That doctor. What was his name? Youngish, with fine thin brown hair worn straggling, not quite long, not quite short, he kept yawning and trying to suppress the yawns so that his jaw muscles flexed strangely as he questioned Geraldo and wrote entries on a record form. Geraldo was almost demure. He had a good manner with authority, as any proper pimp should, respectful but confident. Man to man, pimp and doctor discussed her condition, while Dolly sobbed. The doctor asked her only her name and the date. First she said it was the fourteenth and then she changed it to the fifteenth, thinking it must be after midnight. She had no idea how long she had been unconscious.
“Listen to me, Doctor–I didn’t hit her! You take my niece into another room away from him and ask her if I hit her.
The doctor went on making notations on the form. She was a body checked into the morgue; meat registered for the scales.
She tried to tell the nurse who gave her the injection, the attendants who tied her to the stretcher, that she was innocent, that she had a broken rib, that Geraldo had beaten her. It was as if she spoke another language, that language Claud’s buddy had been learning that nobody else knew: Yoruba. They acted as if they couldn’t hear you. If you complained, they took it as a sign of sickness. “The authority of the physician is undermined if the patient presumes to make a diagnostic statement.” She had heard a doctor say that to a resident, teaching him not to listen to patients. She had been through that last time in, when she had had a toothache. It had developed into a full abscess before the nurse and the attendants stopped interpreting her complaints as part of her “pattern of illness behavior.”

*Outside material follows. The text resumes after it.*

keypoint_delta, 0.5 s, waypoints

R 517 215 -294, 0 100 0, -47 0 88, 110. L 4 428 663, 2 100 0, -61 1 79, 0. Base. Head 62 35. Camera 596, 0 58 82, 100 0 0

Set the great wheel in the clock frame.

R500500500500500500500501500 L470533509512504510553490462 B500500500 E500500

Fool, poor fool she had got herself locked away again. She had jumped into the fire. Why had she done it? Why?
Yet lying in enforced contemplation, she found that clean anger glowing in her still. She hated Geraldo and it was right for her to hate him. Attacking him was different from turning her anger, her sorrow, her loss of Claud into self‑hatred, into speed and downers, into booze, into wine, into seeing herself in Angelina and abusing that self born again into the dirty world. Yes, this time was different. She had struck out not at herself, not at herself in another, but at Geraldo, the enemy. She had not been wrong to try to defend Dolly, her closest one now, her blood, her almost child. How could she allow Geraldo to carve up Dolly’s body? She had smashed his nose, yes; for all her pain, she smiled as she saw that moment. She had smashed his nose and he would never look quite the same. Last time in she had accepted the doom of sickness; the weight of the heavy judgment they passed out here she had bowed to. This time she was not ashamed. She would get out fast She would be clearly competent, sane, together.

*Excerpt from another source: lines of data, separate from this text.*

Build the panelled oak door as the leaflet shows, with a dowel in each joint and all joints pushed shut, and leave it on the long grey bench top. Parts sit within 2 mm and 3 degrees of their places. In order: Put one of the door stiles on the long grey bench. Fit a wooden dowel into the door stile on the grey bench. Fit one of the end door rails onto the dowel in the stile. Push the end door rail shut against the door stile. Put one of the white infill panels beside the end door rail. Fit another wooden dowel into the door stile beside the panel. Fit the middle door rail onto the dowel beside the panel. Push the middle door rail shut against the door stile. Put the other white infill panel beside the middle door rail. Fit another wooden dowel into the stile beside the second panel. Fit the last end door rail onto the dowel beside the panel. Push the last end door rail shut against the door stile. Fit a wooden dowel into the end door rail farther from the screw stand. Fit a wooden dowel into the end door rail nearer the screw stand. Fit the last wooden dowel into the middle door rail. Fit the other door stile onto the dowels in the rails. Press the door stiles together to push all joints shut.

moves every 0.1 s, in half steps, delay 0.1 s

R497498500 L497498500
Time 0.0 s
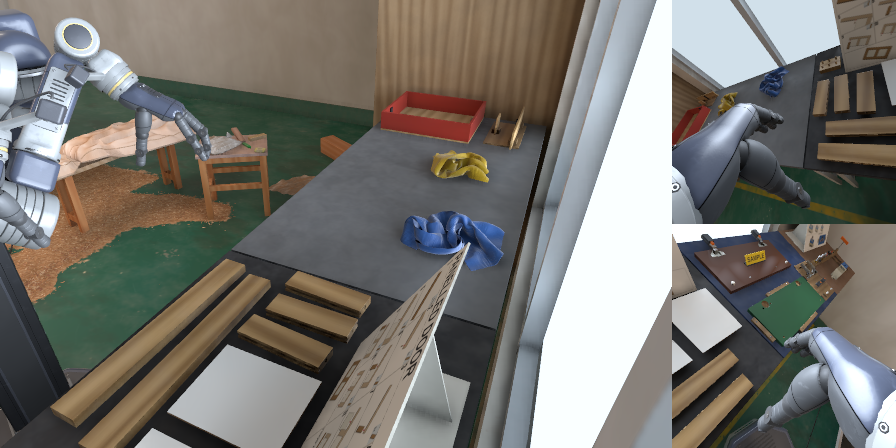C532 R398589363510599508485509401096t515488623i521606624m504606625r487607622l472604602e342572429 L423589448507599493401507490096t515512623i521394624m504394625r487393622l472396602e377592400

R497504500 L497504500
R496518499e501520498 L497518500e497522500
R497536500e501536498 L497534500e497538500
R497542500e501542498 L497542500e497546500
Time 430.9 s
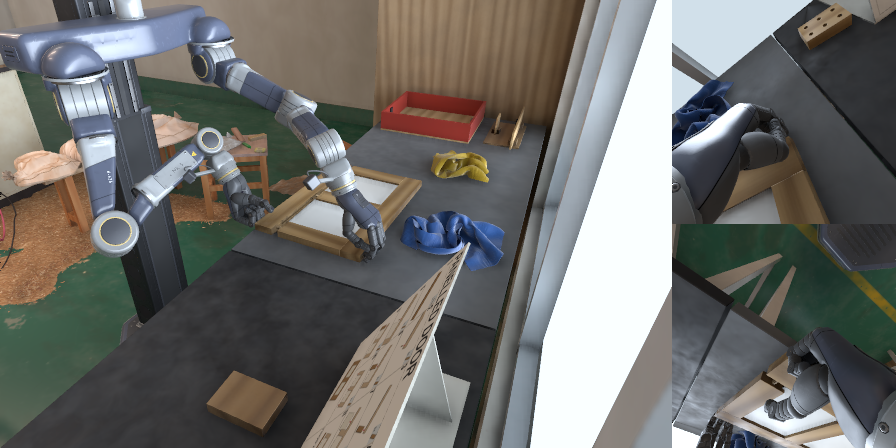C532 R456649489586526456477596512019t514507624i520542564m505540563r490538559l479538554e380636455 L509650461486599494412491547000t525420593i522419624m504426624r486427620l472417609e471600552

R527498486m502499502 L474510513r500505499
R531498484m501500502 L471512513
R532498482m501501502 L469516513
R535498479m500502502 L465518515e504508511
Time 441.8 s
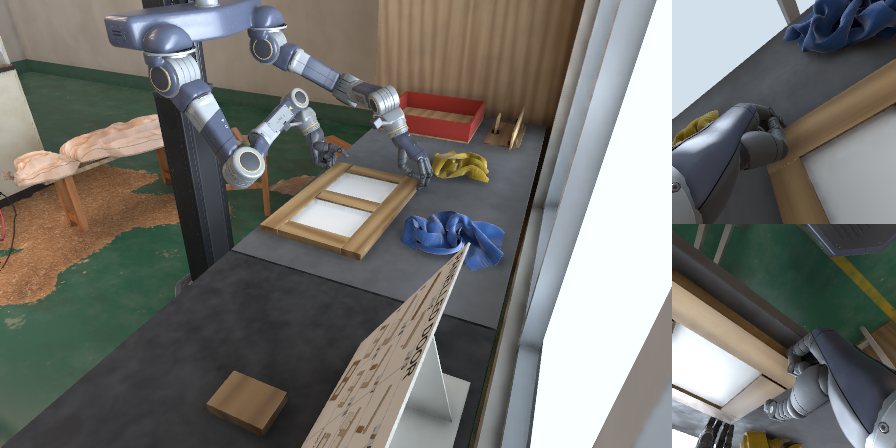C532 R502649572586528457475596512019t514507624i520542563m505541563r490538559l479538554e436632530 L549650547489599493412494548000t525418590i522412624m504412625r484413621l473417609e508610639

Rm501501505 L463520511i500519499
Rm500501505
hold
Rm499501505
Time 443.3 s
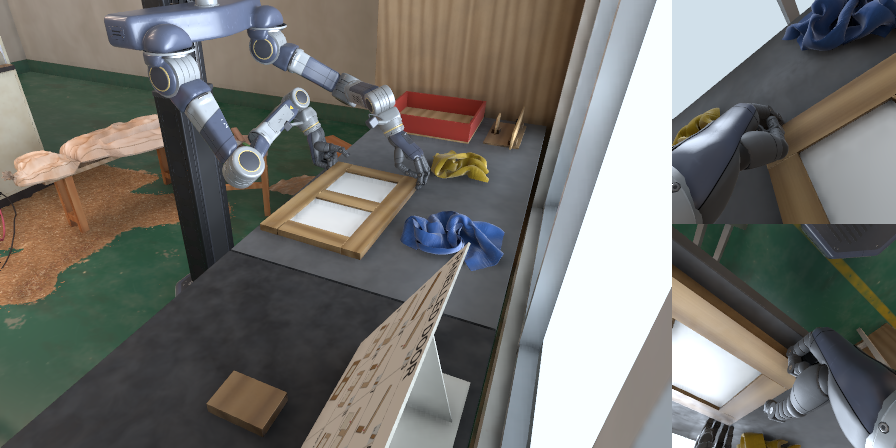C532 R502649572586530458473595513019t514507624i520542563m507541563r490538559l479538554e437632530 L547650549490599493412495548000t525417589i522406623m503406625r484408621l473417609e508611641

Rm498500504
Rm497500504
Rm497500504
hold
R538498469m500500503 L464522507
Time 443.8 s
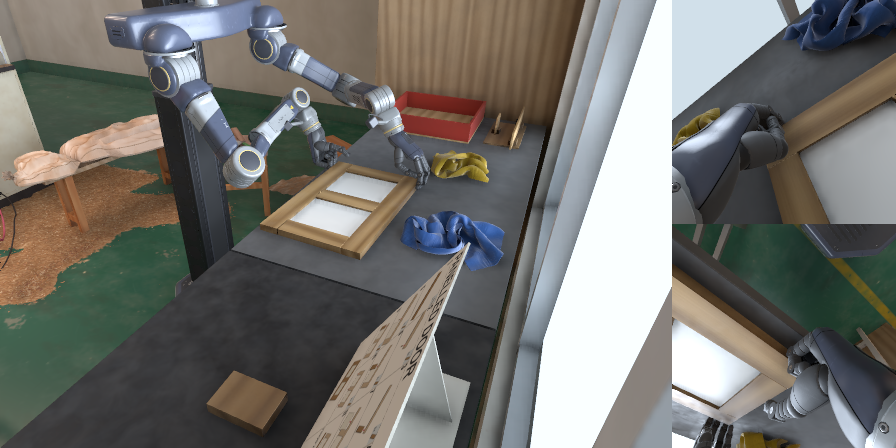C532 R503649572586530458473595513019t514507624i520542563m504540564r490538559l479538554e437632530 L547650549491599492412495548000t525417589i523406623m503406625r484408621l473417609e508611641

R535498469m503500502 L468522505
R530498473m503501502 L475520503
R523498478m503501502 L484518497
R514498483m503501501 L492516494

How long did she lie strapped to the bed? Day was the same as night. They had forgotten her and she would die here in her own piss. Sometimes she could not stand it anymore and she yelled as loud as she could and begged the walls to open. Moments were forever. She was mad. The drugs made her mind strange. She was caught, she was stalled. She floated trapped like an embryo in alcohol, that awful thing the Right to Life people had in that van on the street. She was caught in a moment that had fallen out of time and would never be over, never be done. She was mad. Yes, now she was crazy. How could she doubt it, lying wet in her own piss while her body screamed and the drug thickened her to lead.

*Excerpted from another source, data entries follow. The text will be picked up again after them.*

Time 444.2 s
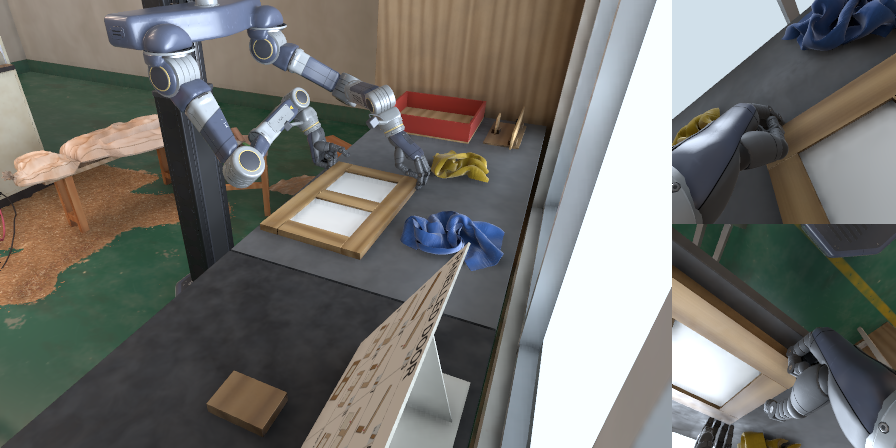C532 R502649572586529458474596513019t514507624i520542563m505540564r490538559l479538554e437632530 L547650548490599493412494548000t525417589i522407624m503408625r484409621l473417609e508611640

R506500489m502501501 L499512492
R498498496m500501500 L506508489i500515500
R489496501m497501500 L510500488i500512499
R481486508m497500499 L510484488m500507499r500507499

Sometimes she slipped down into a hot, muggy doze and sometimes the pain from her back or her rib or her mouth tore through her sleep and she woke wild with grief and wept. “Please, please, please come. Please let me out. Someone. Please!” No response came. That was madness. To weep and cry out and curse and scream, and it was as if she had done nothing. She was dozing in that feverish half‑sleep without rest or relief, when the door banged open. Two attendants came in and untied her.
She pitched forward, weak as string. She could see in their faces disgust, boredom. She smelled bad. She stank! They hauled her along the hall like a bag of garbage and they paid no attention to what she tried to say. “Please, I beg of you, listen. I was beaten before they brought me here. My rib hurts so much! Please, listen!”
“So I said to her, it’s all right for you. You don’t have to deal with these animals all day.” The woman was a husky dyed blond who spoke with a slight Middle European accent. “All you do is come in two days and play games with the better ones. It’s easy for you to pass remarks.”
“Those OT’s have it easy.” The other woman was six feet tall, hefty and black. “You better believe it. We just don’t live right, Annette. We just the muscle around here.”
“But Byrd gives me a pain. She’s no better than she ought to be. You know, she lives with a man she’s not married to. Lives with him openly in an apartment in Chelsea.”